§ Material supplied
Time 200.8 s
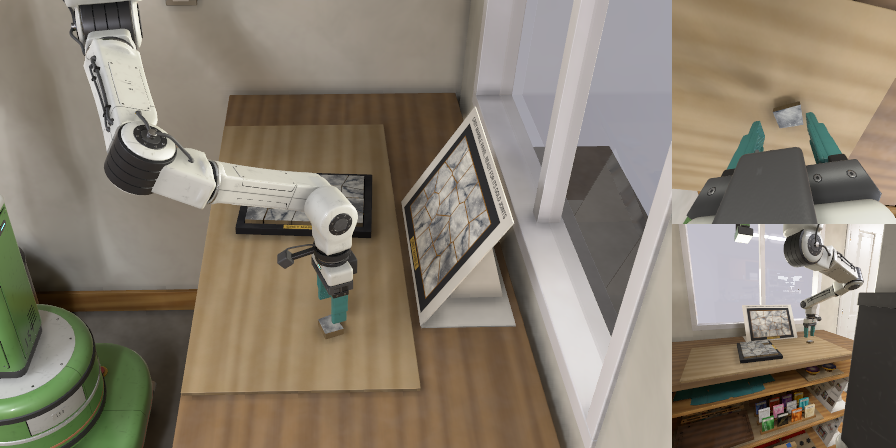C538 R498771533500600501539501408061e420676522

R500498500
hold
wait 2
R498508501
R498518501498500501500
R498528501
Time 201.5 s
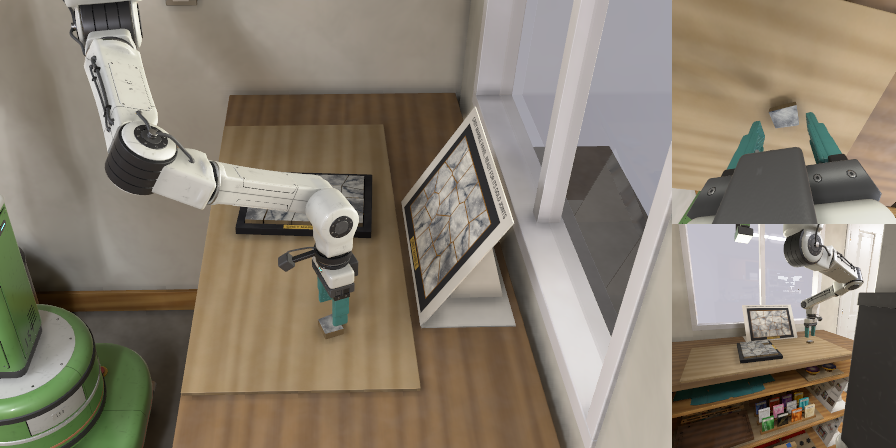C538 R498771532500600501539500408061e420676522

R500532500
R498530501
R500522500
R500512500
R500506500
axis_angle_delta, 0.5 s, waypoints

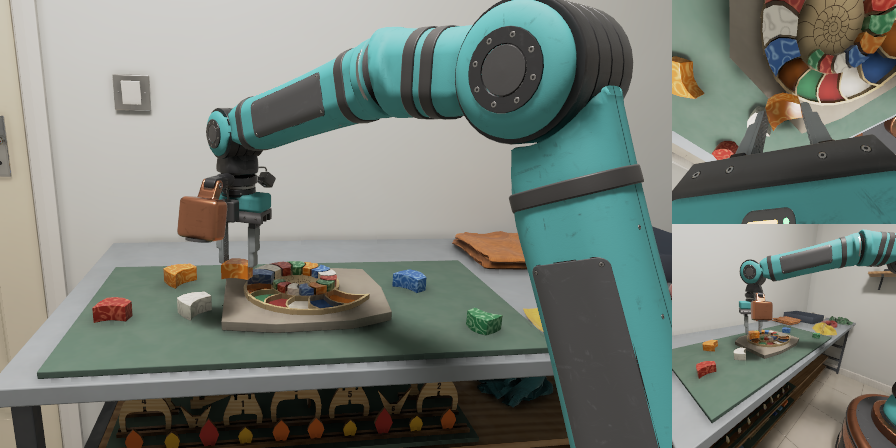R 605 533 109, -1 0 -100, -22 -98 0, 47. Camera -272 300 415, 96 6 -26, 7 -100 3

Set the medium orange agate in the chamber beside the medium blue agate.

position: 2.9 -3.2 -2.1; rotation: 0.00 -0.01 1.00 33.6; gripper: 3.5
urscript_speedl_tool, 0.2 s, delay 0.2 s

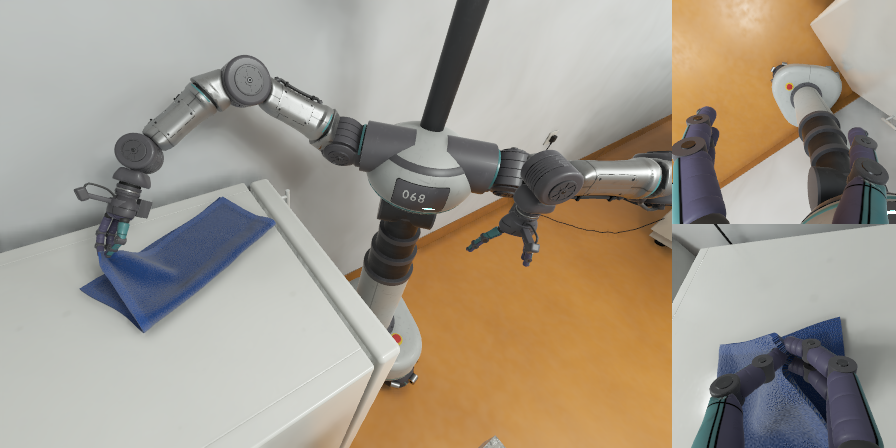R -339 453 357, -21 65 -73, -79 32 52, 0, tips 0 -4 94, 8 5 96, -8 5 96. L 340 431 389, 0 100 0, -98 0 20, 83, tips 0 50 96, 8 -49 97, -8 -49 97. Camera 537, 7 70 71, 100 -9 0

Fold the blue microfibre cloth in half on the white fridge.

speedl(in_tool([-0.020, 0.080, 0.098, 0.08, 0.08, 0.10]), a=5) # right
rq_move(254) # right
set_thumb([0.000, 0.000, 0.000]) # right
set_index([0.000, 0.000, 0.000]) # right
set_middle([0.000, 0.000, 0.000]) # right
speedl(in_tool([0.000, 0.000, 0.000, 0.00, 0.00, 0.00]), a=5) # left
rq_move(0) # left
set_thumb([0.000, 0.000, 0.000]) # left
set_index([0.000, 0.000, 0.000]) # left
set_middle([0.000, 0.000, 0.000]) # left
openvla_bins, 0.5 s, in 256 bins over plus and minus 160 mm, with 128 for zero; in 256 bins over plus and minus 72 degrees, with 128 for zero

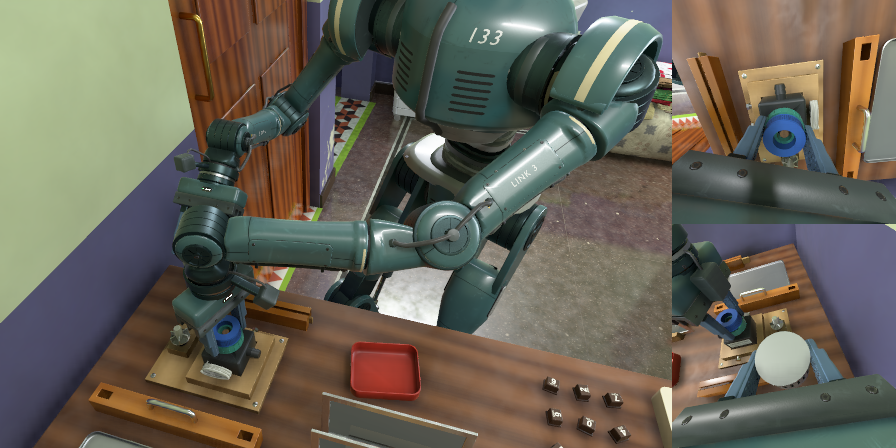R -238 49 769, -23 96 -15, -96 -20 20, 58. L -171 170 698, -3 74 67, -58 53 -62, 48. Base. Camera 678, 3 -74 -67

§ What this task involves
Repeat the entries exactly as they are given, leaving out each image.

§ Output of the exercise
Time 200.8 s
C538 R498771533500600501539501408061e420676522

R500498500
hold
wait 2
R498508501
R498518501498500501500
R498528501
Time 201.5 s
C538 R498771532500600501539500408061e420676522

R500532500
R498530501
R500522500
R500512500
R500506500
axis_angle_delta, 0.5 s, waypoints

R 605 533 109, -1 0 -100, -22 -98 0, 47. Camera -272 300 415, 96 6 -26, 7 -100 3

Set the medium orange agate in the chamber beside the medium blue agate.

position: 2.9 -3.2 -2.1; rotation: 0.00 -0.01 1.00 33.6; gripper: 3.5
urscript_speedl_tool, 0.2 s, delay 0.2 s

R -339 453 357, -21 65 -73, -79 32 52, 0, tips 0 -4 94, 8 5 96, -8 5 96. L 340 431 389, 0 100 0, -98 0 20, 83, tips 0 50 96, 8 -49 97, -8 -49 97. Camera 537, 7 70 71, 100 -9 0

Fold the blue microfibre cloth in half on the white fridge.

speedl(in_tool([-0.020, 0.080, 0.098, 0.08, 0.08, 0.10]), a=5) # right
rq_move(254) # right
set_thumb([0.000, 0.000, 0.000]) # right
set_index([0.000, 0.000, 0.000]) # right
set_middle([0.000, 0.000, 0.000]) # right
speedl(in_tool([0.000, 0.000, 0.000, 0.00, 0.00, 0.00]), a=5) # left
rq_move(0) # left
set_thumb([0.000, 0.000, 0.000]) # left
set_index([0.000, 0.000, 0.000]) # left
set_middle([0.000, 0.000, 0.000]) # left
openvla_bins, 0.5 s, in 256 bins over plus and minus 160 mm, with 128 for zero; in 256 bins over plus and minus 72 degrees, with 128 for zero

R -238 49 769, -23 96 -15, -96 -20 20, 58. L -171 170 698, -3 74 67, -58 53 -62, 48. Base. Camera 678, 3 -74 -67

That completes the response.